Medical mondays – workflow

Two years in and I still don’t have this anywhere near down. 

I had a bit of a meltdown recently as it slowly become apparent that over the Easter break, I basically revised really wrong. I had a similar experience last year that caused me to change how I do things, and so this is just a marker that I need to refine my workflow. 

As a medical student, at least at my school, you get lots of information during lectures that you just have to assimilate in one way or another. The theatre becomes a rat race as people frantically scribble drug names on pads, burn away their keyboards getting every last interleukin verbatim, flip through pages and pages of lecture slides to try and link this concept with that, as you look around, everyone has their preferred way of doing it. There are even people like my friend Joe who sits there like an absolute champion, listening. No notes, no laptop, just awesome. If you can be Joe, be Joe.

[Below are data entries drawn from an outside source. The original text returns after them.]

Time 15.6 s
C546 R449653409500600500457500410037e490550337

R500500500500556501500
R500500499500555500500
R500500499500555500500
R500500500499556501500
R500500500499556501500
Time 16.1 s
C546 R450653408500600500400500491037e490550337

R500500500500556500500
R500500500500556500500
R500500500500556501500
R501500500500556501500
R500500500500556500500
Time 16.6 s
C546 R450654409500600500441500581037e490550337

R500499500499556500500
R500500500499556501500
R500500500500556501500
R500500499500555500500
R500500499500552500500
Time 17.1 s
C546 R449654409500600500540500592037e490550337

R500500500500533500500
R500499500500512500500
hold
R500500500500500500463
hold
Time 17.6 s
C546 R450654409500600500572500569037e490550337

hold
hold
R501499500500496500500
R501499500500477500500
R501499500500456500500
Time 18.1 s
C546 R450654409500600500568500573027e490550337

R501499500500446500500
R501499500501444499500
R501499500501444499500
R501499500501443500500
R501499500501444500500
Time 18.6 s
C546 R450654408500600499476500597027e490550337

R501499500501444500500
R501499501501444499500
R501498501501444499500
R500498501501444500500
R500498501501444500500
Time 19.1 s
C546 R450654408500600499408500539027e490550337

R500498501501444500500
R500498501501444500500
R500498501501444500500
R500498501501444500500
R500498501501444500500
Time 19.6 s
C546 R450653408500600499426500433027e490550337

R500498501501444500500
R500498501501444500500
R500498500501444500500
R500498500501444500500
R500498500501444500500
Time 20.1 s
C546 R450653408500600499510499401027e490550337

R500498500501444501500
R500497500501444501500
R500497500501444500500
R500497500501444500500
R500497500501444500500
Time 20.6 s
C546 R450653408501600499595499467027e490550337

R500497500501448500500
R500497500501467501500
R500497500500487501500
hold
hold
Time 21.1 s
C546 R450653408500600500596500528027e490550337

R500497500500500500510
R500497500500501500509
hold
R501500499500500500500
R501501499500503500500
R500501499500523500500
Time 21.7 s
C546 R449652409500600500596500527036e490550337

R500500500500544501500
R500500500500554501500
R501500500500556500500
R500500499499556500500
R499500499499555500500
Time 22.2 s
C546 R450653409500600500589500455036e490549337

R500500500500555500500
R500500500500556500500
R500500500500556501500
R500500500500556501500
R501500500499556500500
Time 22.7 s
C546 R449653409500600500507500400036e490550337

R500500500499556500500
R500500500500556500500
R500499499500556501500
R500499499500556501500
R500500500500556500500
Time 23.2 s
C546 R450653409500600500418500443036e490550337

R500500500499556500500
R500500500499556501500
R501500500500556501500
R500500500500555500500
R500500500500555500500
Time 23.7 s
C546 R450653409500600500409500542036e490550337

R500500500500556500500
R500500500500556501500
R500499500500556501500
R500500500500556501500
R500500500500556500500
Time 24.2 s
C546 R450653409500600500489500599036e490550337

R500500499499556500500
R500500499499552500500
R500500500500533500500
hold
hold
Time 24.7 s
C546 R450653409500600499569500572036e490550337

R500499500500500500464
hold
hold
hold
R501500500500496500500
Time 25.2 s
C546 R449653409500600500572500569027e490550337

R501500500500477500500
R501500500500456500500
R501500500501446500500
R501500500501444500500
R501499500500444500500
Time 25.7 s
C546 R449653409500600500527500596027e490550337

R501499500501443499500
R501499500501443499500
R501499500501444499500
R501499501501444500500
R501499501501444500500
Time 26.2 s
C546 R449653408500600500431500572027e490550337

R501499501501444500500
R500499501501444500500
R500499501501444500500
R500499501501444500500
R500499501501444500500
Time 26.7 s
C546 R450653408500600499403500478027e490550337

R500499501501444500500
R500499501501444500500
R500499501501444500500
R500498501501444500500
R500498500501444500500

Otherwise, keep reading… 

The laptop 

Solid, reliable, fast. This is a surefire way to get every single piece of information from the lecturer, regardless of how fast they speak, trust me, necessity is the mother of all WPM records. It seems like a great option because : 

  • You’ll have your notes everywhere 
  • The Cloud is totally a thing now 
  • Lecture slides are online now so you can annotate that, no more printing! 

But, it isn’t perfect. For one, I found that I ended up mindlessly transcribing the lecture. Sometimes I paid attention, but it became a slight obsession to try and scrape everything possible to avoid having to look over it later, which is ironic really because thats exactly what I need to do to actually learn the material, not just make the prettiest notes. 

If you use a laptop, make sure your notes are nice and easy to read for when you’re cramming for finals, and make sure to include what the lecturer wants you to know, not just what you think is important, this does save you time! One thing I’ve found useful too is not jumping off the seat the instant you finish taking notes and go out, but to make flashcards and stuff of the important bits, or at least read it over again! 

The notepad 

This is a new thing for me this year. I took notes on my laptop for the last two years, and for the first I used to write paper “neats” but that took a really long time, almost 2 hours per lecture, which was just impractical. But: 

  • You can draw diagrams (and doodle!) 
  • It’s more natural
  • You pay attention more because you can only write a precious few words down at any one time, so you try to tailor the information into a succinct, well, note form! 
  • Paper feels good 

After making the transition from transcribing everything word for word and discovering bullet points for my laptop notes, I managed this term to get pretty efficient at taking notes longhand in lectures. It is hard and definitely I’m writing less, but I think the quality of notes is slightly better, and writing out the neat revision notes out by hand is also a really good way as reading back paper notes is a lot less strenuous than looking at a screen. 

It is stressful carrying around lots of bits of paper, and it’s definitely expensive in terms of good paper and pens, but I guess it is nicer. One happy bonus is the fact that I get less distracted during the momentary lulls in a lecture, which is good! And the actual process of writing helps you stay more awake. 

Revision

One error I made this year was, essentially, undoing all my yearlong work by re-writing my notes out once I made the switch to paper. This isn’t ideal for a number of reasons, one being that I still ended up mindlessly transcribing, rather than actually committing to memory. Ok, so some did go in, especially when you spend insane amounts of time trying to draw the hippocampus! But it is nothing on associative learning and repetition (boy, if only learning about learning helped me learn) as the latter drills it into your mind. 

Flash cards are a stalwart that I’ve returned to, they definitely work, but can be a pain once you build up stacks and stacks; making them is addictive, studying them isn’t! 

Revising in groups is also a great option, if you’ve got similarly minded friends, you’ve just gotta be wary that the distraction factor increase exponentially for every extra person, is multiplied by a factor of 75 if you decide to study outside, and if there is a frisbee or a set of speakers within a mile of your patch of grass, all hope is gone. 

If I manage to crack the formula sometime within the next four years, I’ll let you know!